En novembre 2025, alors que sa santé se détériorait rapidement, Biyuna a été transférée à l’hôpital de Benny Missous, où elle a été admise en soins intensifs. Le 25 novembre, son dernier souffle a été donné à 5h43 du matin, dans le silence absolu de sa chambre d’hôpital. Aucune famille n’était présente à ce moment-là. Ce fut un départ discret, presque anonyme. Seul le bourdonnement du moniteur cardiaque, puis son interruption soudaine, témoigna du passage de la vie à la mort.

Ce silence lourd, cette disparition presque anonyme, contrastait avec la vie flamboyante qu’elle avait menée. “Ceux qui rient ne sont pas toujours heureux”, avait-elle écrit dans une enveloppe retrouvée sur sa table de nuit. Une phrase qui résume toute la complexité de son existence. Derrière les rires et les éclats de voix, Biyuna portait en elle des fardeaux silencieux, des solitudes profondes, mais aussi une résilience hors du commun.
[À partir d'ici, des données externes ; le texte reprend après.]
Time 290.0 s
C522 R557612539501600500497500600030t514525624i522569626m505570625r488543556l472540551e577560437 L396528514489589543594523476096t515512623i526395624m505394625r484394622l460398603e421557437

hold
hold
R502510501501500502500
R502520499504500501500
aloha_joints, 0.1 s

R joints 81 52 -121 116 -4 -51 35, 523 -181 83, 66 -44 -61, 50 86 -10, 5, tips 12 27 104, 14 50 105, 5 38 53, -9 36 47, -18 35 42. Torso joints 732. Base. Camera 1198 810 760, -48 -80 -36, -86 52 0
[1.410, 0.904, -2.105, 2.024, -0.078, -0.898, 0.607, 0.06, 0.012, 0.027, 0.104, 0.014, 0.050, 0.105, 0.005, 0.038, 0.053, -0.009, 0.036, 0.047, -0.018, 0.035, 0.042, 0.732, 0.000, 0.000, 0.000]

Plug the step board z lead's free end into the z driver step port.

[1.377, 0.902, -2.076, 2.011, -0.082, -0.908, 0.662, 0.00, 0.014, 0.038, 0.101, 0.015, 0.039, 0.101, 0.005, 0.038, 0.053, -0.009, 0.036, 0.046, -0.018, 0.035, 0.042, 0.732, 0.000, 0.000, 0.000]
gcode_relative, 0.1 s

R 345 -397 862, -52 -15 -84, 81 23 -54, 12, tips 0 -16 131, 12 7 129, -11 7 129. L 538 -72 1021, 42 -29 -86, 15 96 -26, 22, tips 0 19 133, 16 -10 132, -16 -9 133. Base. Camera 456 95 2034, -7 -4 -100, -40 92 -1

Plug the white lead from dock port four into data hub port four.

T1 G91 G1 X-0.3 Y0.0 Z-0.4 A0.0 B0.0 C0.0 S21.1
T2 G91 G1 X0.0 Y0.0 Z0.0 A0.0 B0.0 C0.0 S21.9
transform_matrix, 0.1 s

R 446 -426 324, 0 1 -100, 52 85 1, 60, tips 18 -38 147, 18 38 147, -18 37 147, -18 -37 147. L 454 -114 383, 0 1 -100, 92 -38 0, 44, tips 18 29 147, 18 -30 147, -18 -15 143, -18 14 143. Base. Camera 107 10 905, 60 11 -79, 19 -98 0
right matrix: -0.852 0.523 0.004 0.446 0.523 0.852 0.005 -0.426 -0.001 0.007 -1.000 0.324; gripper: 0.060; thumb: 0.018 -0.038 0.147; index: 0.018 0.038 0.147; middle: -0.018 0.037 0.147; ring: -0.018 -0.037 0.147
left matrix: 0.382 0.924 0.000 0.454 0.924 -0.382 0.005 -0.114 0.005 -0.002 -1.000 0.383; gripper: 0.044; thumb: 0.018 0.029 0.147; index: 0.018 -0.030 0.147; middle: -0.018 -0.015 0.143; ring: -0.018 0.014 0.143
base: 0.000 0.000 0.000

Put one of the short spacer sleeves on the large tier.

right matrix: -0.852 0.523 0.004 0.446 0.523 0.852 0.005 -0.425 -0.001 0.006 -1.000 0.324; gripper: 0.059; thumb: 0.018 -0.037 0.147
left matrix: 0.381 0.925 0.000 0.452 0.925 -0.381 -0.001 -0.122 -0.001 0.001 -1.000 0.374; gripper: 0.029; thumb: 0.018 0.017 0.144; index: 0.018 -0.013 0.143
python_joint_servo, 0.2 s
La fin de Biyuna n’a pas été un simple épilogue, mais un symbole d’une carrière qui n’a jamais cherché à plaire, mais à marquer l’histoire. Les hommages ont afflué après sa mort, non pas par respect d’un protocole, mais par l’admiration qu’elle avait suscitée chez des milliers de personnes, en Algérie, en France, et au-delà. Les jeunes artistes lui rendaient hommage sur TikTok, reprenant ses chansons, ses répliques, ses mimiques devenues cultes.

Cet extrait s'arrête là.